Architecture Overview

Services Staying on Indri (Outside K8s)

Service Reason
Zot Registry (NEW) Avoid circular dependency - k8s needs images to start
Prometheus Observability backbone must survive k8s failures
Loki Log aggregation backbone
Borgmatic Backup system
Grafana-alloy Metrics/logs collector on host
Plex Until Jellyfin replacement

Services Moving to K8s

Service Complexity Dependencies
Grafana LOW Phase 1
Kiwix MEDIUM Phase 5.1 (QEMU2), shared storage
Transmission MEDIUM Phase 5.1 (QEMU2), shared storage
Miniflux MEDIUM PostgreSQL
devpi MEDIUM Registry
PostgreSQL HIGH Phase 1
Forgejo HIGH PostgreSQL
Woodpecker CI MEDIUM Forgejo

Technical Decisions

Container Registry: Zot

  • OCI-native, lightweight
  • Native support for proxying multiple registries (Docker Hub, GHCR, Quay)
  • Built from source at ~/code/3rd/zot (not in homebrew)
  • Binary: ~/code/3rd/zot/bin/zot-darwin-arm64
  • Config: ~/.config/zot/config.json
  • Data: ~/zot/

Minikube Driver: QEMU2 (migrating from Podman)

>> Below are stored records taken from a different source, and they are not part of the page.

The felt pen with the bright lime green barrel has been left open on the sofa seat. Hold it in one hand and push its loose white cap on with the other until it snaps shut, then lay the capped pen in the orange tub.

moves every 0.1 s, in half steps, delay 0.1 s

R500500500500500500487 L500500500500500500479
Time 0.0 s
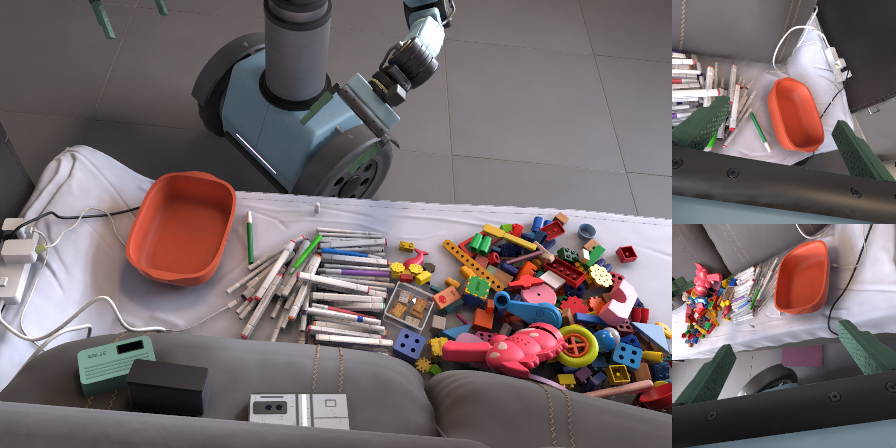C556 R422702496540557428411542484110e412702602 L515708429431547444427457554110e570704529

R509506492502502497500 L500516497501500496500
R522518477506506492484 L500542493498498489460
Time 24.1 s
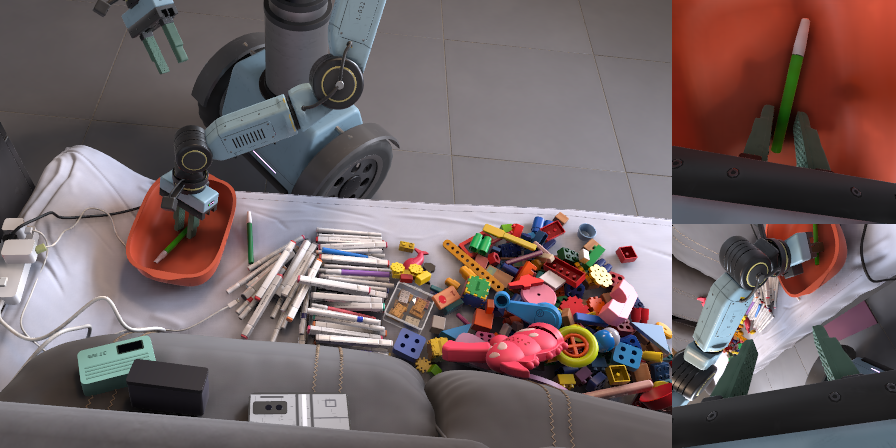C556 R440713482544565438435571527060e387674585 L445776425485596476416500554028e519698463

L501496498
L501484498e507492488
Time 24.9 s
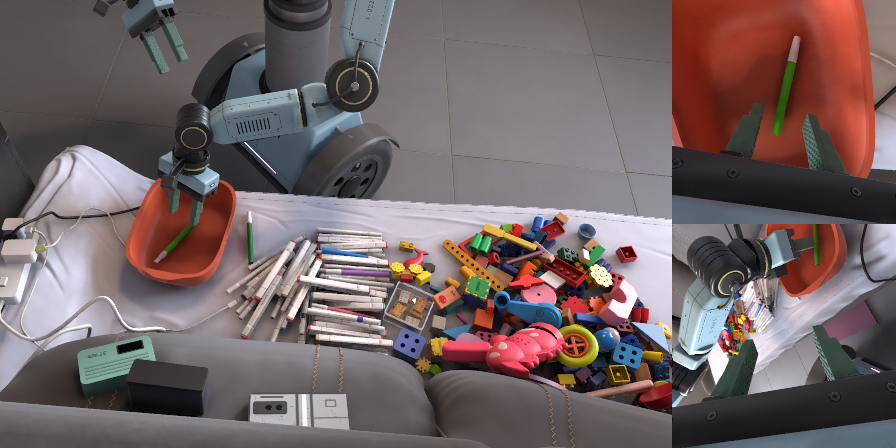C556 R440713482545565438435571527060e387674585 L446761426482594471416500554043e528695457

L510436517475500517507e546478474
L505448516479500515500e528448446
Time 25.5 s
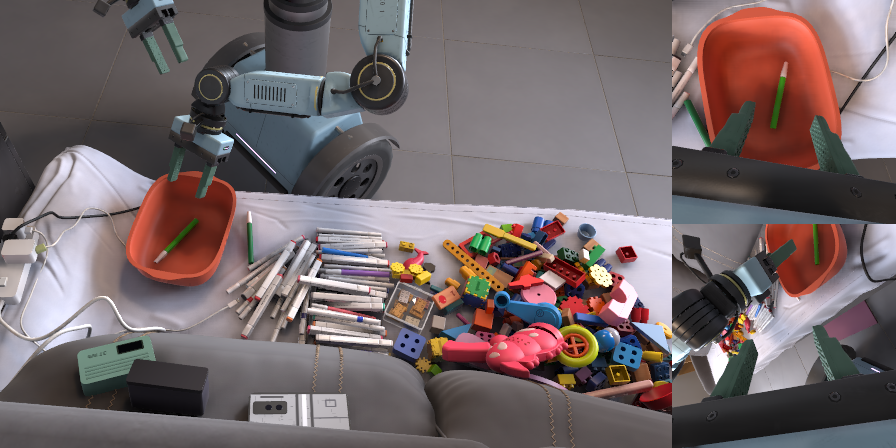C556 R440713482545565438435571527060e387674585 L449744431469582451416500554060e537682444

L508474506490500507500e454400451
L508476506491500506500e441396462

  • Original choice (Podman) proved unable to mount external volumes (NFS, SMB, hostPath)
  • Podman's rootless containers lack CAP_SYS_ADMIN for filesystem mounts
  • QEMU2 creates an actual VM with full kernel capabilities
  • Phase 5.1 handles the migration from podman to qemu2
  • minikube start --driver=qemu2 --container-runtime=containerd

PostgreSQL: CloudNativePG Operator

  • Production-grade operator
  • Built-in backup/restore
  • Prometheus metrics
  • PITR support

K8s Service Exposure: Tailscale Operator

  • loadBalancerClass: tailscale on Services
  • Automatic TLS and MagicDNS names
  • ACL-controlled access

LaunchAgent Requirements (Critical)

LaunchAgents do NOT get homebrew on PATH. All commands must use absolute paths:

  • /Users/erichblume/code/3rd/zot/bin/zot-darwin-arm64 for zot (built from source)
  • /opt/homebrew/opt/mise/bin/mise x -- for mise-managed tools
  • /opt/homebrew/opt/postgresql@18/bin/pg_dump for postgres tools

This applies to all mcquack LaunchAgents (zot, devpi, kiwix, borgmatic, metrics collectors). brew services handles this automatically but those aren't tracked in ansible.

Backup Strategy

Borgmatic remains on indri (outside k8s), writing to sifaka NAS via SMB at /Volumes/backups. This ensures backups continue even if k8s is down.

Service Backup Approach
Zot Registry No backup needed - pull-through cache is re-fetchable, private images rebuilt from source control
Minikube No backup of cluster state - declarative manifests in git, can recreate
PostgreSQL (k8s) CloudNativePG scheduled backups to sifaka (Phase 1)
Grafana (k8s) Dashboards in ansible source control, no runtime backup needed
Miniflux (k8s) Database backed up via CloudNativePG
Forgejo (k8s) Git repos are distributed, config in ansible; data dir backed up via borgmatic before migration
devpi (k8s) Private packages backed up, PyPI cache re-fetchable
Kiwix (k8s) ZIM files re-downloadable via torrent, no backup needed

Borgmatic config changes: None required for Phase 0. Future phases may add k8s PV paths if needed.


Critical Files

File Purpose
ansible/playbooks/indri.yml Main playbook - add k8s roles, remove migrated services
ansible/roles/tailscale_serve/defaults/main.yml Transition services to Tailscale operator
pulumi/policy.hujson Add tags: k8s, registry, ci
ansible/roles/borgmatic/defaults/main.yml Update PostgreSQL endpoint
mise-tasks/indri-services-check Add k8s health checks

New Directory Structure

ansible/
  k8s/
    operators/
      tailscale-operator.yaml
      cloudnative-pg.yaml
    databases/
      blumeops-pg.yaml
    apps/
      grafana/
      miniflux/
      forgejo/
      devpi/
      kiwix/
      woodpecker/
  roles/
    zot/           # NEW
    podman/        # NEW
    minikube/      # NEW

Risk Mitigation

  • Circular dependency prevention: Zot registry runs outside k8s
  • Observability: Prometheus/Loki stay on indri
  • Data loss prevention: borgmatic + manual backups before each phase
  • Recovery: Can manually push images, restore from backups

Container Images (All ARM64)

Service Image
Miniflux ghcr.io/miniflux/miniflux:latest
Forgejo codeberg.org/forgejo/forgejo:10
Grafana grafana/grafana:latest
Kiwix ghcr.io/kiwix/kiwix-serve:3.8.1
Woodpecker woodpeckerci/woodpecker-server

Note: Zot runs as a native binary on indri (built from source at ~/code/3rd/zot), not as a container.